Die Kirchensteuer bricht ein. Das Erzbistum Hamburg hat besonders große Verluste zu verzeichnen. Erzbischof Heße gerät immer stärker unter Druck.

Finanzielle Notlage im Erzbistum Hamburg
Bei Kirchensteuereinnahmen im Erzbistum Hamburg werden 2020 von geplanten 120 auf 105 Millionen Euro sinken. Foto: Daniel Bockwoldt (dpa)

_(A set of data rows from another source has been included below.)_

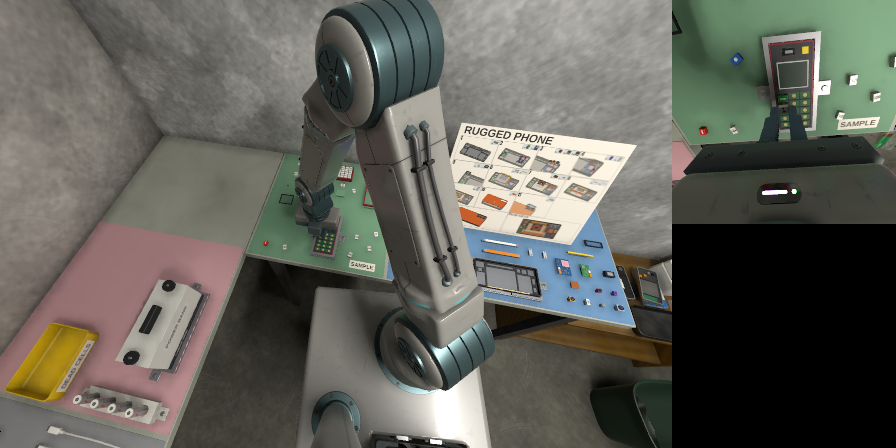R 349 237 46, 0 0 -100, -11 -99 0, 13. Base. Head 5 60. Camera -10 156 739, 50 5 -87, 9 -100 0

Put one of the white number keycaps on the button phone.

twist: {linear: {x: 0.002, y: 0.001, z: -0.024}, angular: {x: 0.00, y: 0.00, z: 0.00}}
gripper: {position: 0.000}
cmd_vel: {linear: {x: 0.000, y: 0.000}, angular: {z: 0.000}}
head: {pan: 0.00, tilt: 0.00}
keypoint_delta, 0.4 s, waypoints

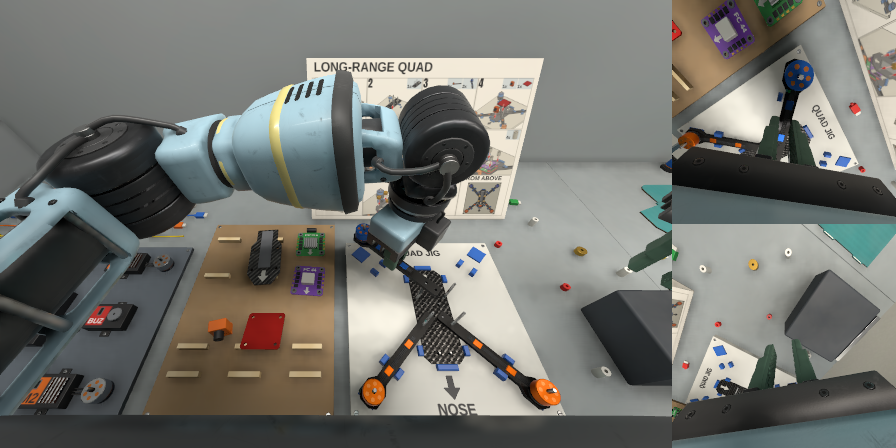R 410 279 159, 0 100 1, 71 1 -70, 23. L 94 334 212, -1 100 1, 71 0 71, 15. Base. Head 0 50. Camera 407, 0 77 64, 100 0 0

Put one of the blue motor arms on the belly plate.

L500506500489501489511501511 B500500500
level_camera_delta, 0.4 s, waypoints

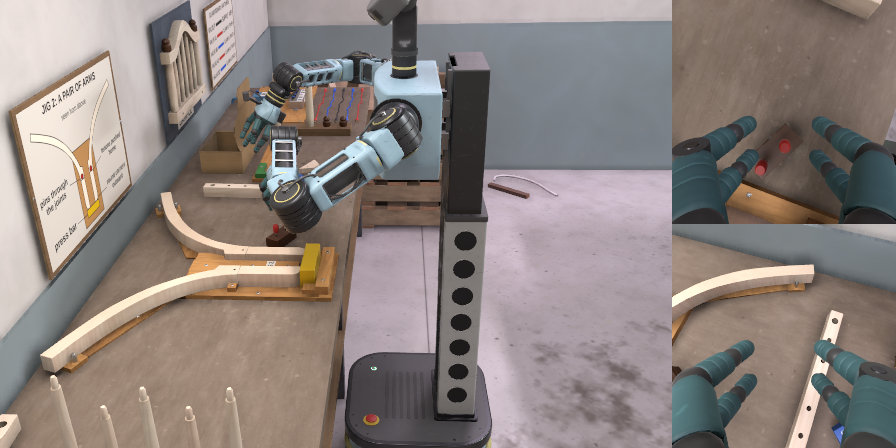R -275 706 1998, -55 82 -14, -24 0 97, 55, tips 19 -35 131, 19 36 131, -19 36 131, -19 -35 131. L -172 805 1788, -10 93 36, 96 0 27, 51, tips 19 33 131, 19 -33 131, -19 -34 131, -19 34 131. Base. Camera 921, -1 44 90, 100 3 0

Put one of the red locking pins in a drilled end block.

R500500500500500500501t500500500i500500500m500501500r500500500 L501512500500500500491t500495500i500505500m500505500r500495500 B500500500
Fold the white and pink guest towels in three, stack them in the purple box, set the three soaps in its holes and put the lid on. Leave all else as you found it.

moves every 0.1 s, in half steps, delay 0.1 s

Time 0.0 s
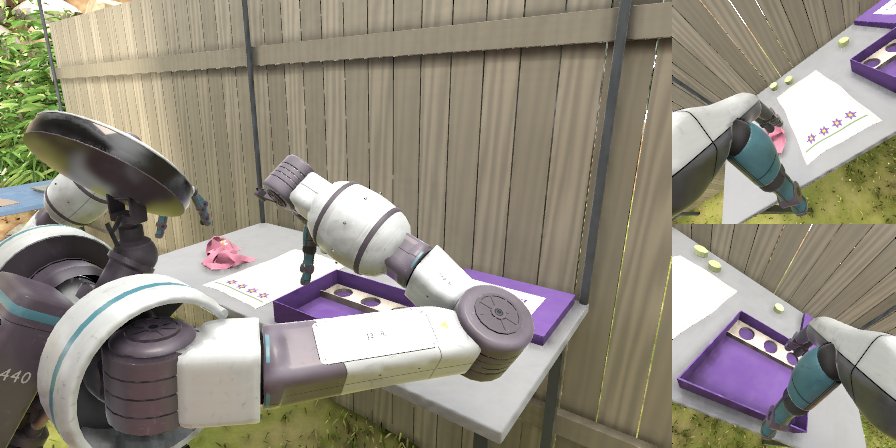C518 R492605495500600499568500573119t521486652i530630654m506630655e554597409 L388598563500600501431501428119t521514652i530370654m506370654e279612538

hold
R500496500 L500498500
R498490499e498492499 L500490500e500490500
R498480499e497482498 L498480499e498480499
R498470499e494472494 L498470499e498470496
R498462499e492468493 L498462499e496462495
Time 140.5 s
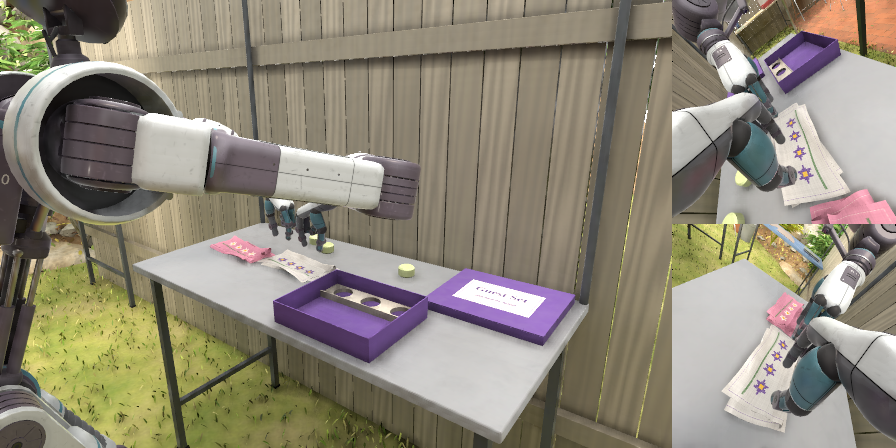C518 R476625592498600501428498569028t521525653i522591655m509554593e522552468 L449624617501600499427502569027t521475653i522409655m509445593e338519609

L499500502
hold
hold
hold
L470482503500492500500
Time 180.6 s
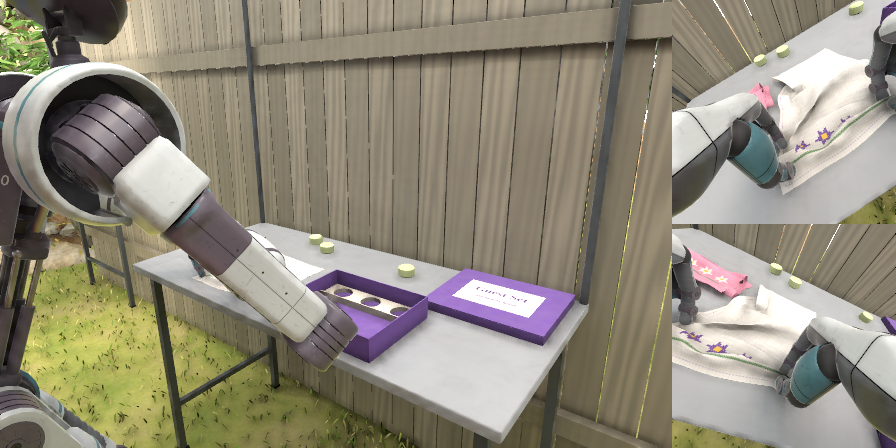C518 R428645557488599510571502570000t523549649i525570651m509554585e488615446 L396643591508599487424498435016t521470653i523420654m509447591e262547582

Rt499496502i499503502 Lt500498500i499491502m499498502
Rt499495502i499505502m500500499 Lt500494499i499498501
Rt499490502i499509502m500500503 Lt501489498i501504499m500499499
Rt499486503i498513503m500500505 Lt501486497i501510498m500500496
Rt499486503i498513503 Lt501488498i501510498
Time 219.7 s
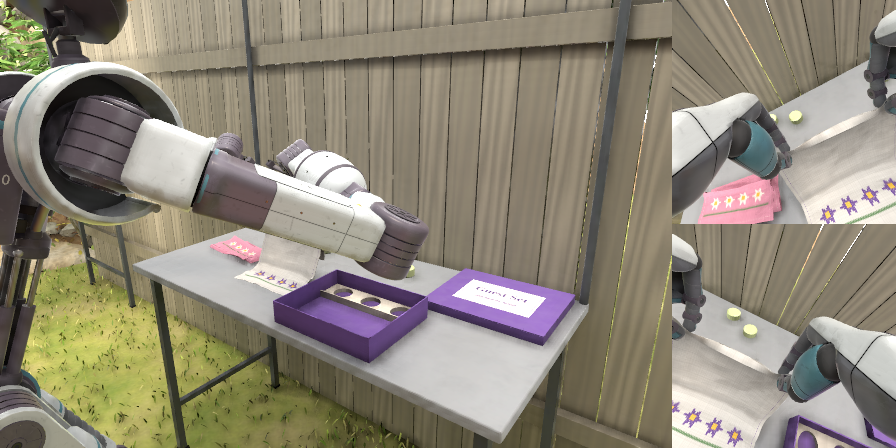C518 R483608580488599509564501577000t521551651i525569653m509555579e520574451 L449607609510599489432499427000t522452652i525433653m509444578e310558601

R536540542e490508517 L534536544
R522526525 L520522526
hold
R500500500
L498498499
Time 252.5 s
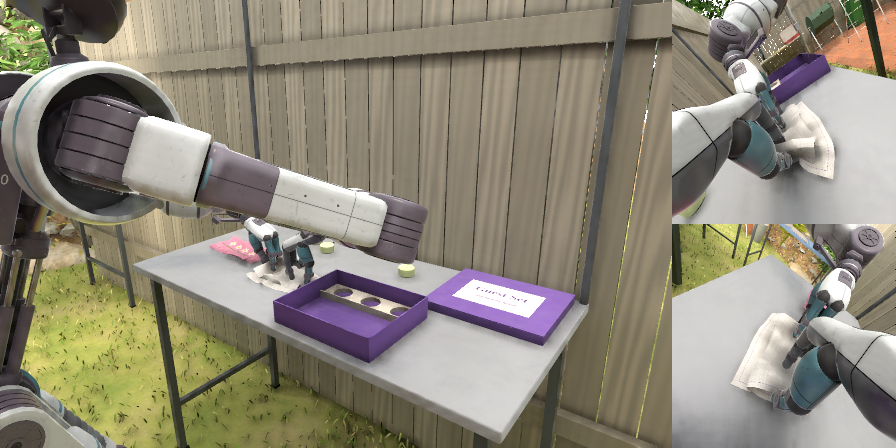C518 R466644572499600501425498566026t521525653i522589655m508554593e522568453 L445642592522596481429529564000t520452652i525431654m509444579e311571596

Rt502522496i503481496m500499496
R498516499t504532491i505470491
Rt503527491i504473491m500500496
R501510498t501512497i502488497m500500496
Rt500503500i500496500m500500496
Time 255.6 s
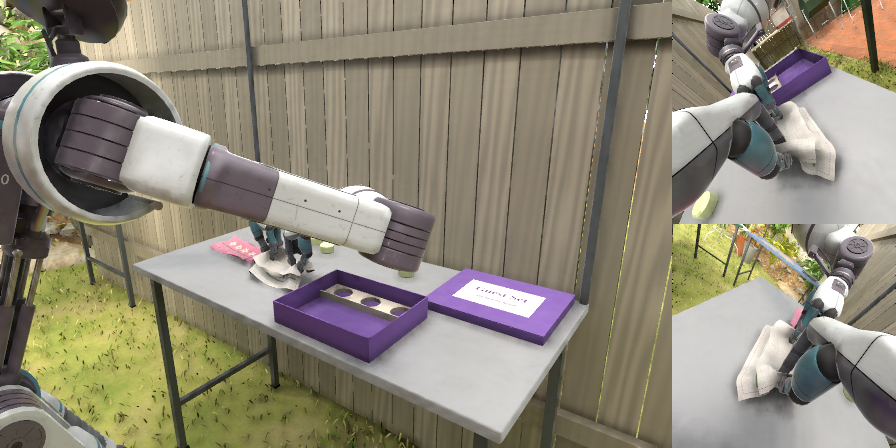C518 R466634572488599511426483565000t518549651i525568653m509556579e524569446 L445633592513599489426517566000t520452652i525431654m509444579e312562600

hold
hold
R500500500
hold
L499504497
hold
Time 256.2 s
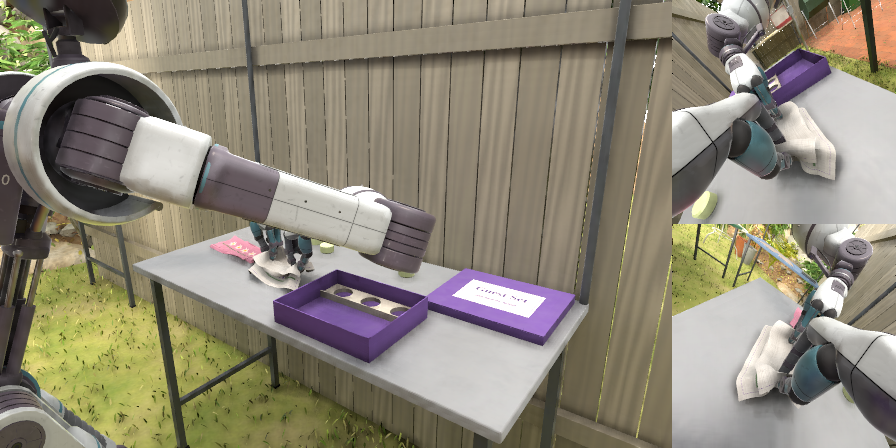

Die seit mehreren Jahren akute Finanzkrise des Erzbistums Hamburg spitzt sich pandemiebedingt zu: Um elf Prozent niedriger sollen die Einnahmen aus Kirchensteuern im laufenden Jahr 2020 wegen der Corona-Krise ausfallen, teilte der seit dem 1. April dieses Jahres amtierende Verwaltungsdirektor des Erzbistums, Alexander Becker, dieser Zeitung mit. Demnach werden die Kirchensteuereinnahmen von geplanten 120 auf 105 Millionen Euro sinken.

Versäumnisse in Köln

Die sich verschärfende Finanzkrise trifft das Erzbistum in einem heiklen Augenblick. Der vor fünf Jahren von Köln in die Hansestadt gewechselte Erzbischof Stefan Heße steht medial in der Kritik. Mit Blick auf seine Tätigkeit als Personalchef im Erzbistum Köln werden dem Erzbischof Versäumnisse im Blick auf die Vertuschung von sexuellen Missbräuchen vorgeworfen. Empörung unter Hamburger Katholiken lösten Heßes Äußerungen kürzlich aus, Jesus sei „nicht als Mann, sondern als Mensch“ auf die Welt gekommen. Auch die öffentliche Unterstützung Heßes für die Priesterweihe von Frauen im Rahmen der „Initiative Maria 2.0“ oder sein Werben für die Segnung von homosexuellen Paaren kamen bei gläubigen Katholiken nicht gut an. Im Kern der Vorwürfe heißt es immer, der Bischof vertrete nicht mehr pflichtgemäß das katholische Lehramt.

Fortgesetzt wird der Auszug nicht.